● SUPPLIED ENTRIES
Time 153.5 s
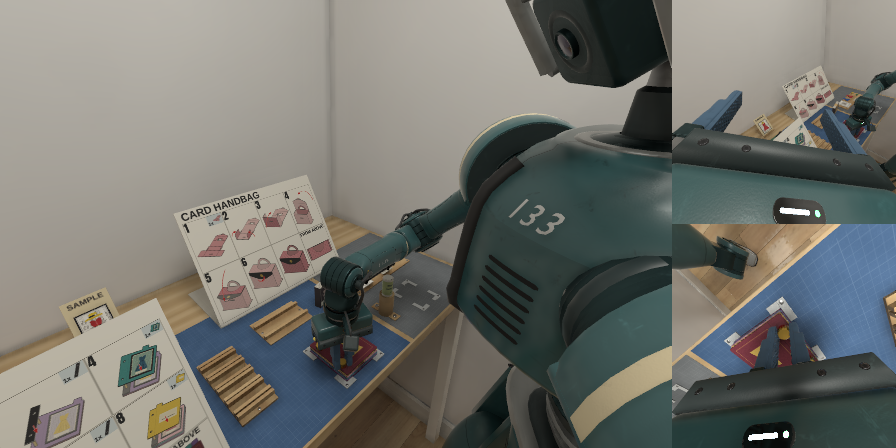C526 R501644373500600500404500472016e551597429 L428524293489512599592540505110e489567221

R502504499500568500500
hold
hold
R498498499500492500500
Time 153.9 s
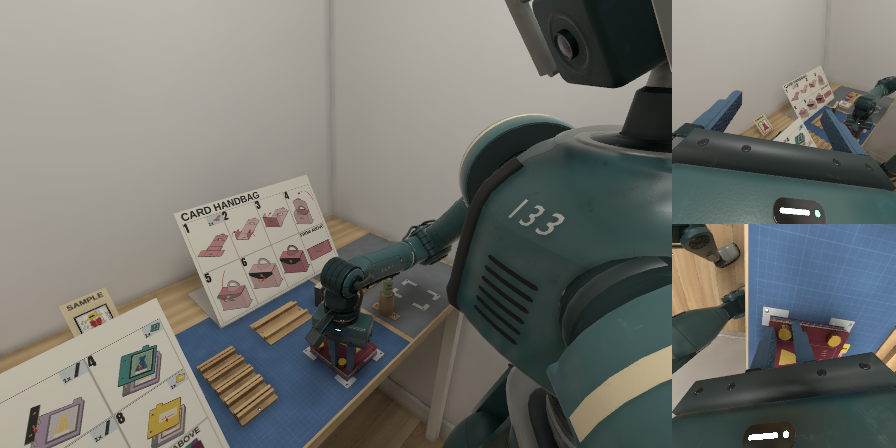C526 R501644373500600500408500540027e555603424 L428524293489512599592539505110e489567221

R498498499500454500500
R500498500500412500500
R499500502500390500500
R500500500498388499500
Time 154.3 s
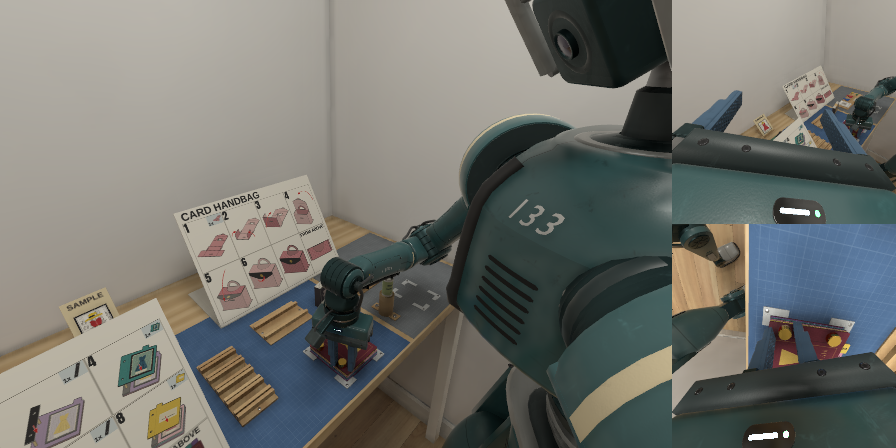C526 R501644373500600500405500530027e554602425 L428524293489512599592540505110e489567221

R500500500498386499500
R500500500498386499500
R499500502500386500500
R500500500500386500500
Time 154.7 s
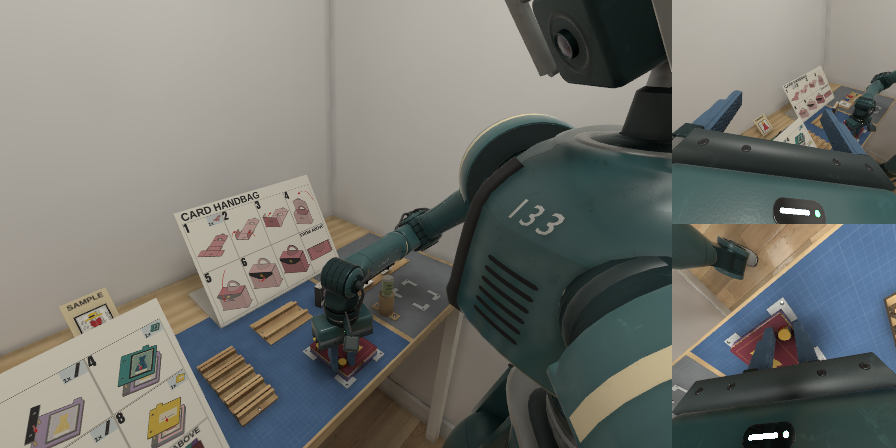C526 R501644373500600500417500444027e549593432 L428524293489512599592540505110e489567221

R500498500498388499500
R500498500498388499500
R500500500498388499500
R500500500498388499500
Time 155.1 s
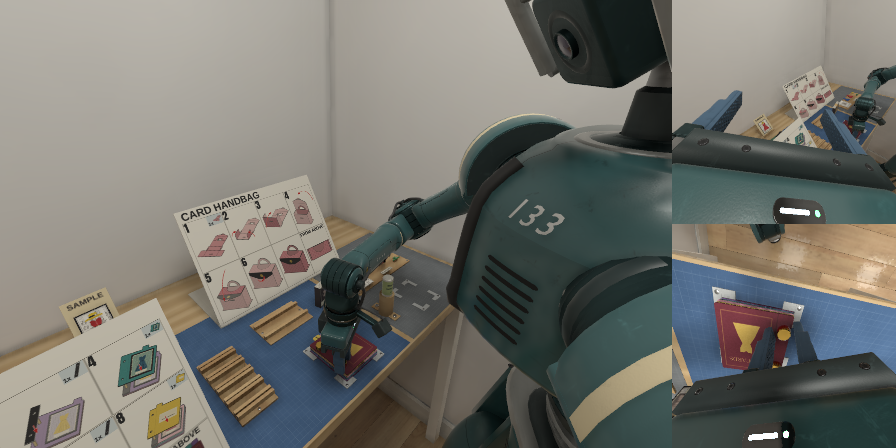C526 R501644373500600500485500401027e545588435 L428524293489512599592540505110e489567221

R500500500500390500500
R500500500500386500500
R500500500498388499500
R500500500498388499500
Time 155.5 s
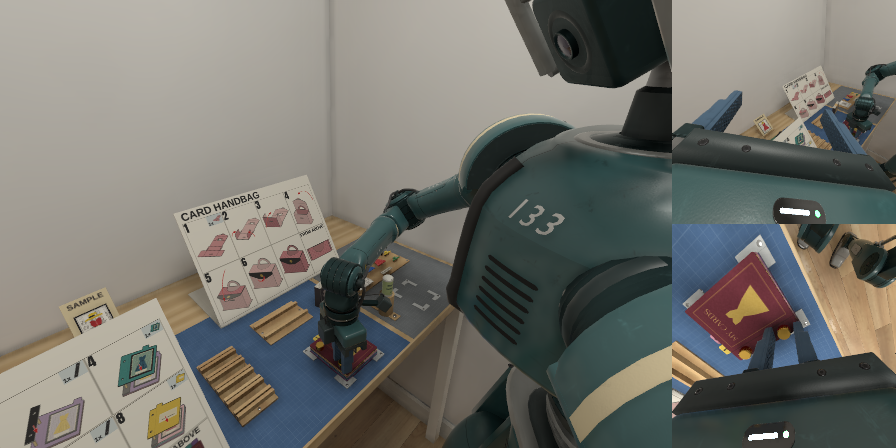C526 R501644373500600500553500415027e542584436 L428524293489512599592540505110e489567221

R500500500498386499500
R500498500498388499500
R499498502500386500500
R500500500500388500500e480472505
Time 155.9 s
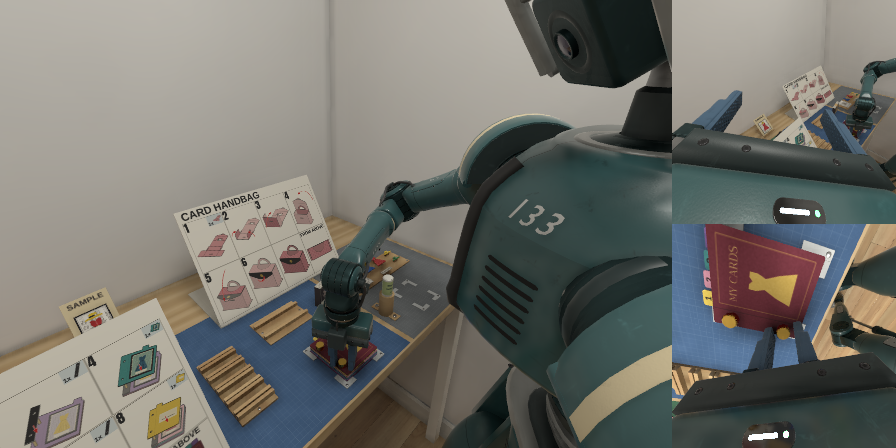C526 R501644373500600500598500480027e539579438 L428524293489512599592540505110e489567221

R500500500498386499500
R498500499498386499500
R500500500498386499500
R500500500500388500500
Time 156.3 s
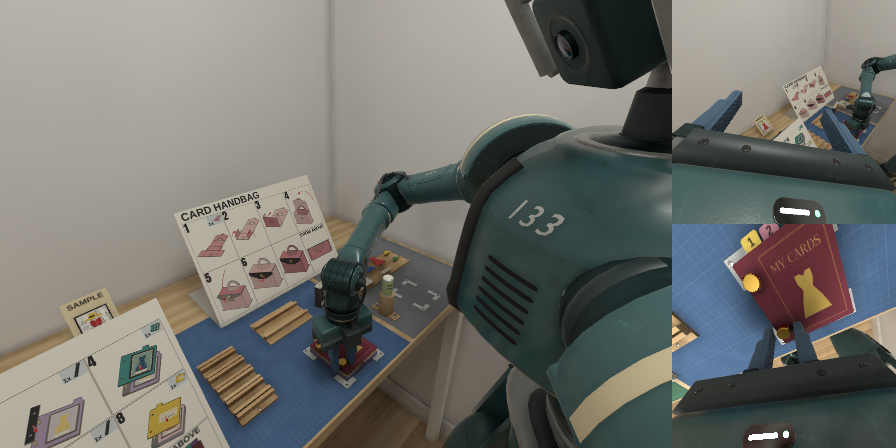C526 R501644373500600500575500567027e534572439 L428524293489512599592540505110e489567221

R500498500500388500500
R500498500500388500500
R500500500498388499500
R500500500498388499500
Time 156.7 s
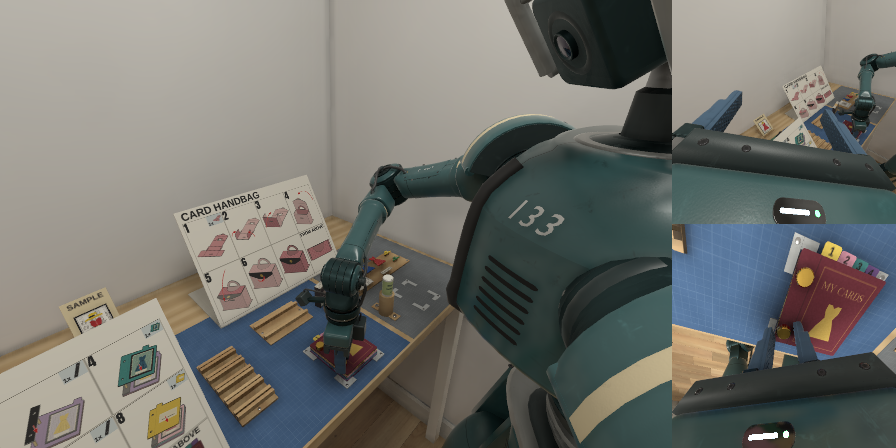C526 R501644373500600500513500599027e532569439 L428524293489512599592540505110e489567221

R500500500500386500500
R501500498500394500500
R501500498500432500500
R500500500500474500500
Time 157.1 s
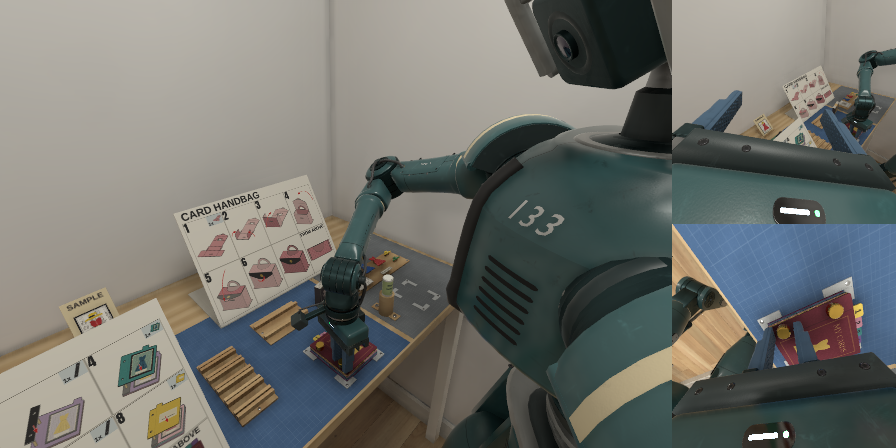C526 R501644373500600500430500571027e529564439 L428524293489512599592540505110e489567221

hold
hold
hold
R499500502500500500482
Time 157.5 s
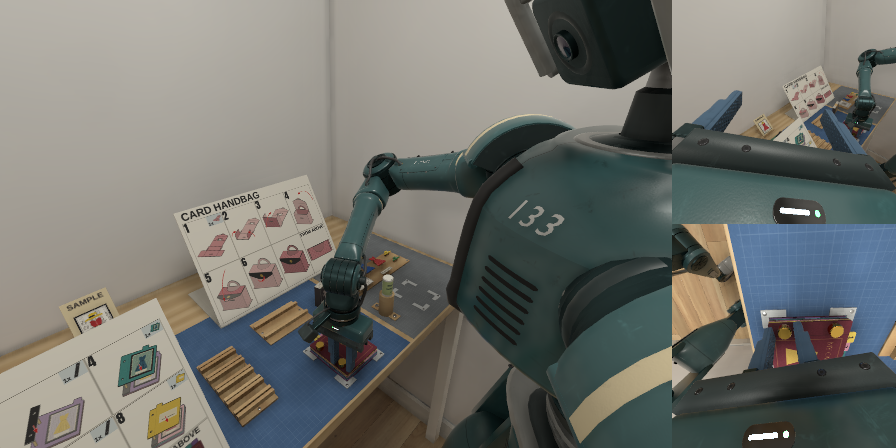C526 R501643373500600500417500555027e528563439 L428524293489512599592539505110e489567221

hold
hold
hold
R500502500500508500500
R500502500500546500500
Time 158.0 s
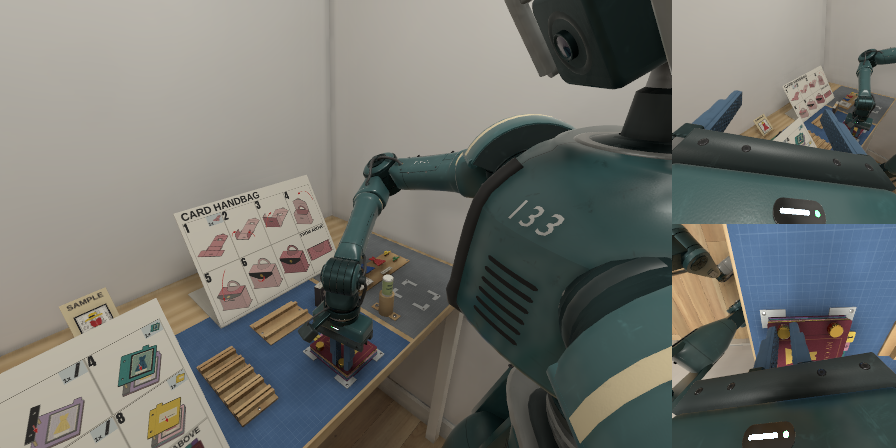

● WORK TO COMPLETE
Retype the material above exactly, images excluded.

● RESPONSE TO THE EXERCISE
Time 153.5 s
C526 R501644373500600500404500472016e551597429 L428524293489512599592540505110e489567221

R502504499500568500500
hold
hold
R498498499500492500500
Time 153.9 s
C526 R501644373500600500408500540027e555603424 L428524293489512599592539505110e489567221

R498498499500454500500
R500498500500412500500
R499500502500390500500
R500500500498388499500
Time 154.3 s
C526 R501644373500600500405500530027e554602425 L428524293489512599592540505110e489567221

R500500500498386499500
R500500500498386499500
R499500502500386500500
R500500500500386500500
Time 154.7 s
C526 R501644373500600500417500444027e549593432 L428524293489512599592540505110e489567221

R500498500498388499500
R500498500498388499500
R500500500498388499500
R500500500498388499500
Time 155.1 s
C526 R501644373500600500485500401027e545588435 L428524293489512599592540505110e489567221

R500500500500390500500
R500500500500386500500
R500500500498388499500
R500500500498388499500
Time 155.5 s
C526 R501644373500600500553500415027e542584436 L428524293489512599592540505110e489567221

R500500500498386499500
R500498500498388499500
R499498502500386500500
R500500500500388500500e480472505
Time 155.9 s
C526 R501644373500600500598500480027e539579438 L428524293489512599592540505110e489567221

R500500500498386499500
R498500499498386499500
R500500500498386499500
R500500500500388500500
Time 156.3 s
C526 R501644373500600500575500567027e534572439 L428524293489512599592540505110e489567221

R500498500500388500500
R500498500500388500500
R500500500498388499500
R500500500498388499500
Time 156.7 s
C526 R501644373500600500513500599027e532569439 L428524293489512599592540505110e489567221

R500500500500386500500
R501500498500394500500
R501500498500432500500
R500500500500474500500
Time 157.1 s
C526 R501644373500600500430500571027e529564439 L428524293489512599592540505110e489567221

hold
hold
hold
R499500502500500500482
Time 157.5 s
C526 R501643373500600500417500555027e528563439 L428524293489512599592539505110e489567221

hold
hold
hold
R500502500500508500500
R500502500500546500500
Time 158.0 s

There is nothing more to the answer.